I am indeed looking forward to being asked by the Supreme Court of Canada to teach the new law students about death. I'm looking forward to showing them where to touch dead people, how neck vessels aren't often as useful as groin vessels for getting pulses. Further it's a particular smell that one needs to become intimitately aware of .So I want to take the lawyers and those lay persons out to smell floaters first. Then I'm going to go round the morgues and get the nostrils of lawyers really geared up for the more pungent death smells.  Gangrene is particularly memorable. Dissecting dead eyes so I gained a real appreciation of the dead gaze and would think dissecting dead people's eye should be part of the curriculum for sure.  I really enjoyed that. Studying the urine and feces and any genital discharge from the body was alwasy helpful.  I haven't noted genital discharge  so it's not been part of my observation but it's said to occur.  I've not needed it for decision making but using a stethescope and listening to chests and also know how to know when EKG machines are unplugged or malfunctioning was important.    I've found that looking at the  feces and urine and smelling sweat helped my decision. There's a whole lot more to the decision making too and frankly I've never met a lawyer to date who is certified qualified or capable of reliably knowing death. I further expect that my training of lawyers will require them to do at least one more year of law school to accomplish what is the bare minimum of knowledge about life and death in a scientific world.  I could teach a farmer a whole faster that a city slicker lawyer but that's a whole other kettle of fish.

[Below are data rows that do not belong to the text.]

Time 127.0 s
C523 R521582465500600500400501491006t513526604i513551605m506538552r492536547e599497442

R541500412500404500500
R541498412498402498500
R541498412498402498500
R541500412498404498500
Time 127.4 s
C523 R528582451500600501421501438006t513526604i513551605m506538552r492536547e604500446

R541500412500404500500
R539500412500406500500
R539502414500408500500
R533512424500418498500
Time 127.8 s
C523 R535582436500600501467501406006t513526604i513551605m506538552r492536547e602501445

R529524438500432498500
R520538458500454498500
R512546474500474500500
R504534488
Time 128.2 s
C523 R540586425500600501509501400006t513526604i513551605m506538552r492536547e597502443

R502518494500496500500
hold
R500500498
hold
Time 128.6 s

I've not made a mistake yet pronouncing people dead.   All my dead have stayed dead but a few of my colleagues, those who worked more with the dead,  who were way better than me at telling death, had their pateints miraculously come a live.
I'd think therefore a religious leader and a lawyer should be present and trained in the decision making about life or death.  I'd be glad to do a year of life and death scientific training for religious leaders and extend their educational requirements in terms of cost and time as well. So now I've got a lawyer, a religious leader, and a lay person and because of that sexist CBC attitude I'd like some representatives from various gender groups.  Transexuals, homosexuals and lesbians shouldn't be excluded.  As well, a random assortment of cultural groups or perhaps the whole United Nations could be present. .  Finally I knew when my grandmother was dead as a child. Most likely by luck. But I've known children who knew things were alive which old folk didn't. So I'd say we should have a child making rounds everyday with me.  It's a committee then and government loves a committee because then no one is accountable and everyone can pass the buck.  Of course the expansion of hospitals will cost billions so that my entourage will be able to go from room to room in the hospital. Probably twenty or thirty lanes will reduce likelihood of foot traffic jams between wards.

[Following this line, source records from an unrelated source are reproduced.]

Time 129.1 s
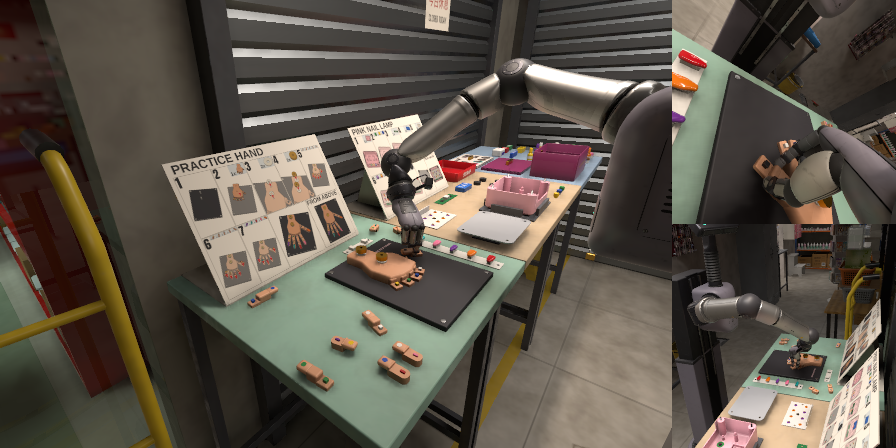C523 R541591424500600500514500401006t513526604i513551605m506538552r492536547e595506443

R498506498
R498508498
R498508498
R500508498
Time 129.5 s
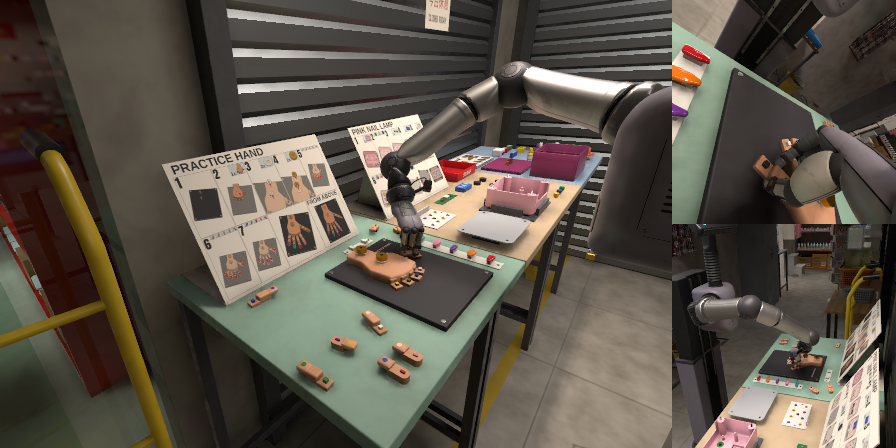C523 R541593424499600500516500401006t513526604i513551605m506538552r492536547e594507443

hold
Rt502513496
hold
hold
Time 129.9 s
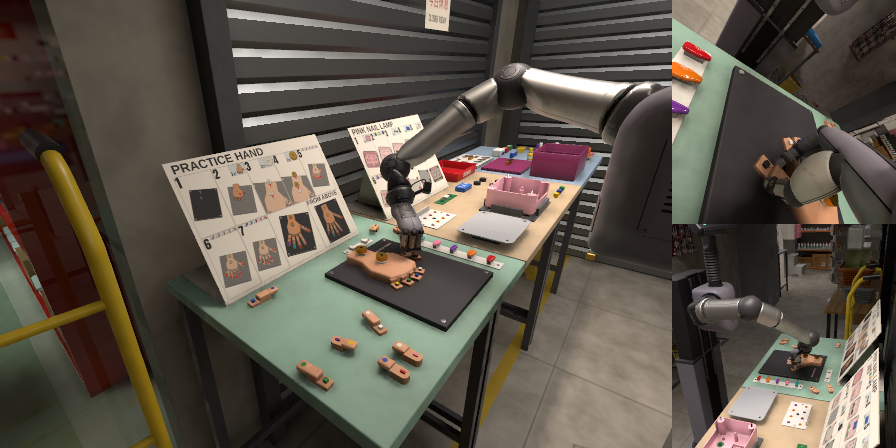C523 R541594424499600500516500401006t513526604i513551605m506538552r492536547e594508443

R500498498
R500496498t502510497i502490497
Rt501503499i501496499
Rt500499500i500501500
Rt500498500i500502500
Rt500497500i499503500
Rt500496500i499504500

But I'm a private person and when I die the last thing I'd want is a committee about.  At most I'd like a doctor and a family member and if I don't have a family member I'd take a friend, a religious leader or a lawyer.  Hell, a cowboy or fireman would be good too but then I'm not fussy.

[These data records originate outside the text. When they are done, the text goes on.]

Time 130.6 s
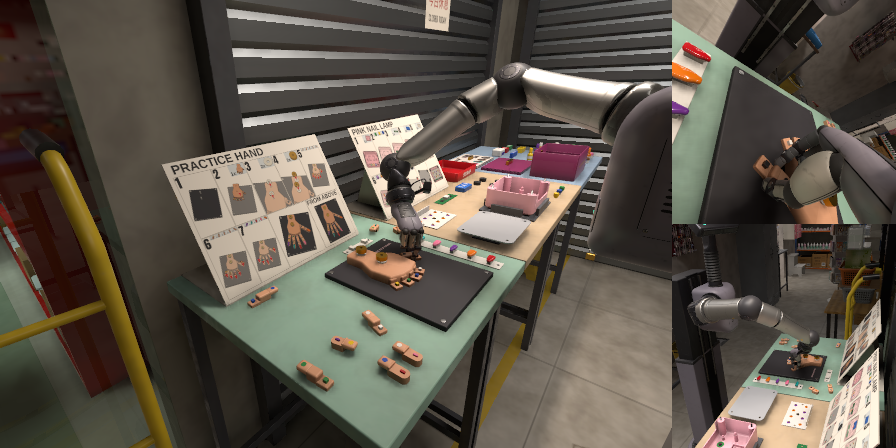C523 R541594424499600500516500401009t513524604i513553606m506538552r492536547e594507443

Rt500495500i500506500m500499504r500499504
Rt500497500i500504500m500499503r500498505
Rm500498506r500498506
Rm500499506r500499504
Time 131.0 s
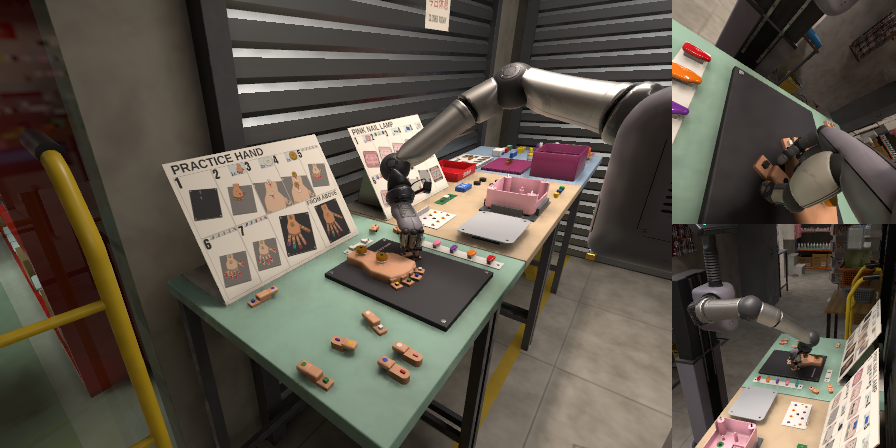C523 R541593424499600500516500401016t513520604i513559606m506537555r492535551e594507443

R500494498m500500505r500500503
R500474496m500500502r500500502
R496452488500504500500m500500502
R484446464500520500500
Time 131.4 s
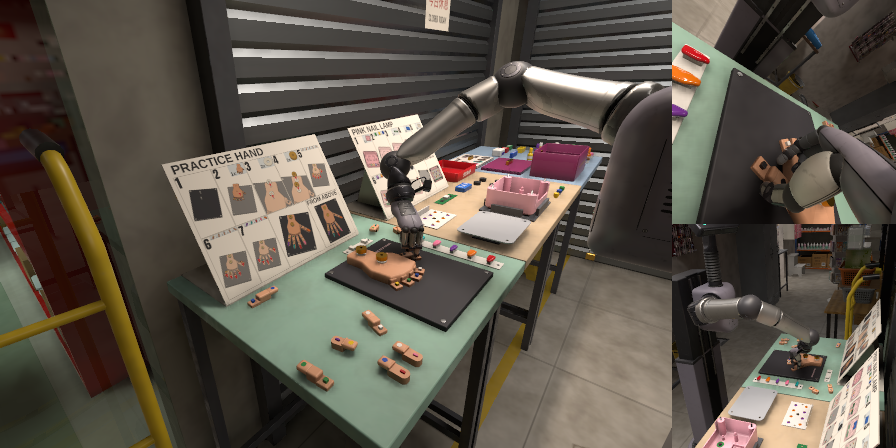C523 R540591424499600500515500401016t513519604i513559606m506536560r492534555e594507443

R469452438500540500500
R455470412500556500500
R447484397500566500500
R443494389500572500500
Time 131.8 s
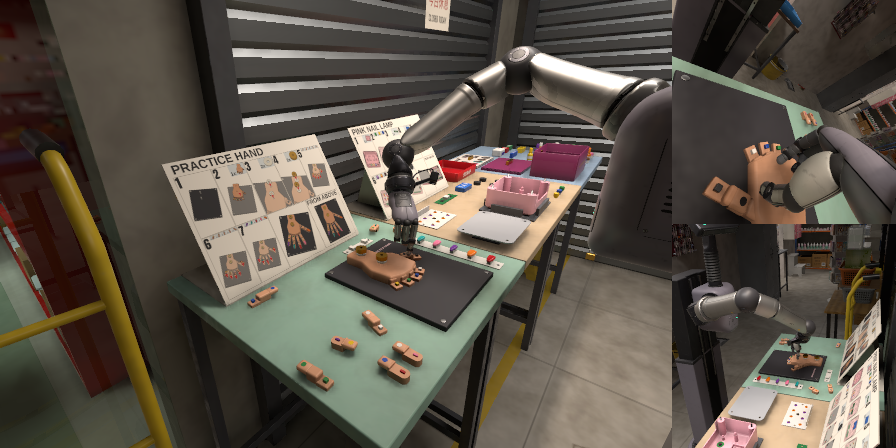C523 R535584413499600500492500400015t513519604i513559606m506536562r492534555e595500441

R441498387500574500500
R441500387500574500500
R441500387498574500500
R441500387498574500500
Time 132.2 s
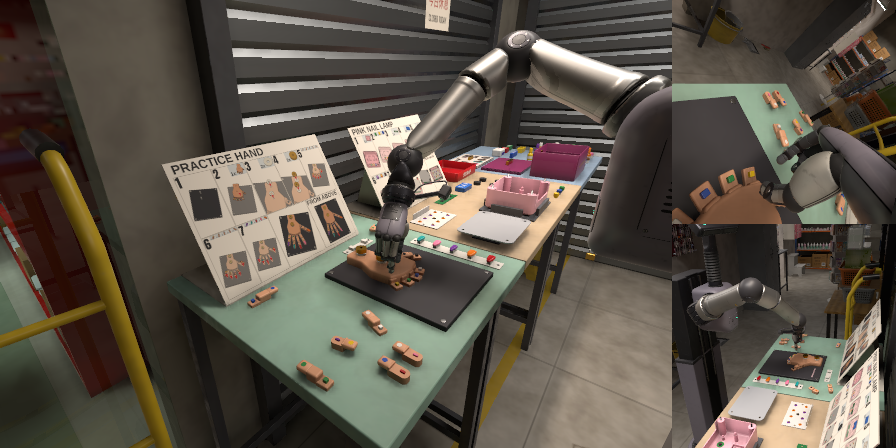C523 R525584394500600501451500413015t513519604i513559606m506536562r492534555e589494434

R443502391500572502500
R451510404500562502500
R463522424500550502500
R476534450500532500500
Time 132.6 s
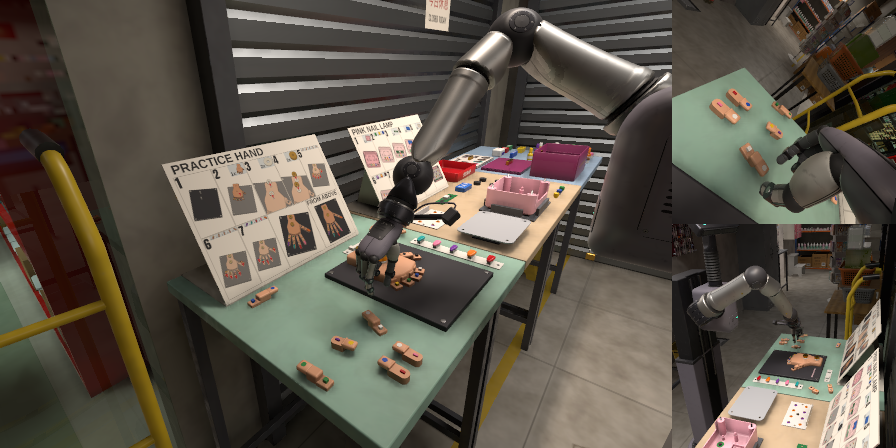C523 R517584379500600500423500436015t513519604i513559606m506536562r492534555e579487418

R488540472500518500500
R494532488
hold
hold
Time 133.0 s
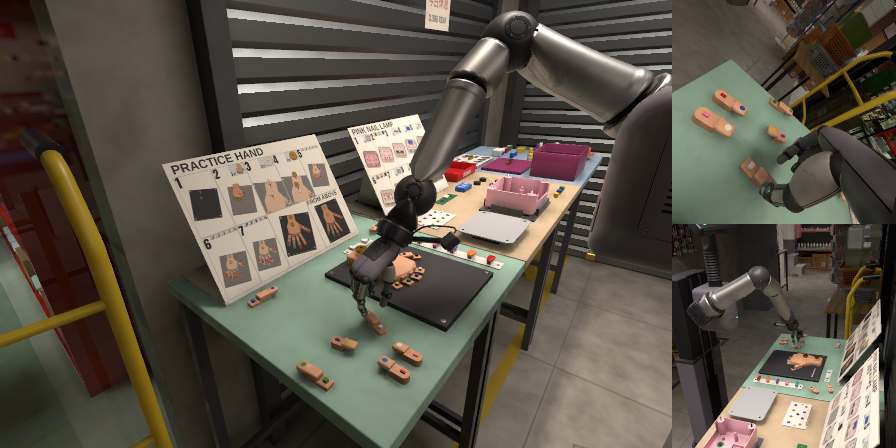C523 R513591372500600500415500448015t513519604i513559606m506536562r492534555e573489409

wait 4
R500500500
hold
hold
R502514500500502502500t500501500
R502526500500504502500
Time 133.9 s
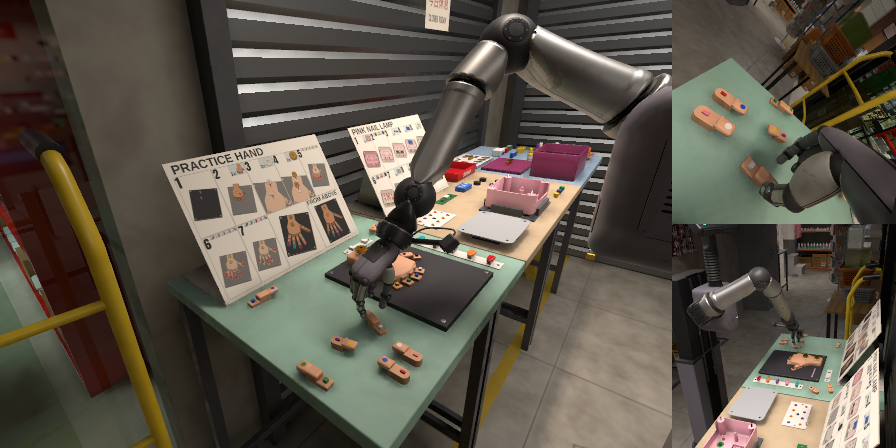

What I really think is that we should all accept that we need a living will and when we go for our driver's lesson we should have a box to check off.  When you're dead do you want to be dead and stay dead or do you want to come back to life.  Only some of the people I resuscitated thanked me. The others hated me till they died.  I'd prefer the lawyers take the ones who hated me for resuscitating them while I'll be glad to continue to care for the ones who are grateful that I saved their lives.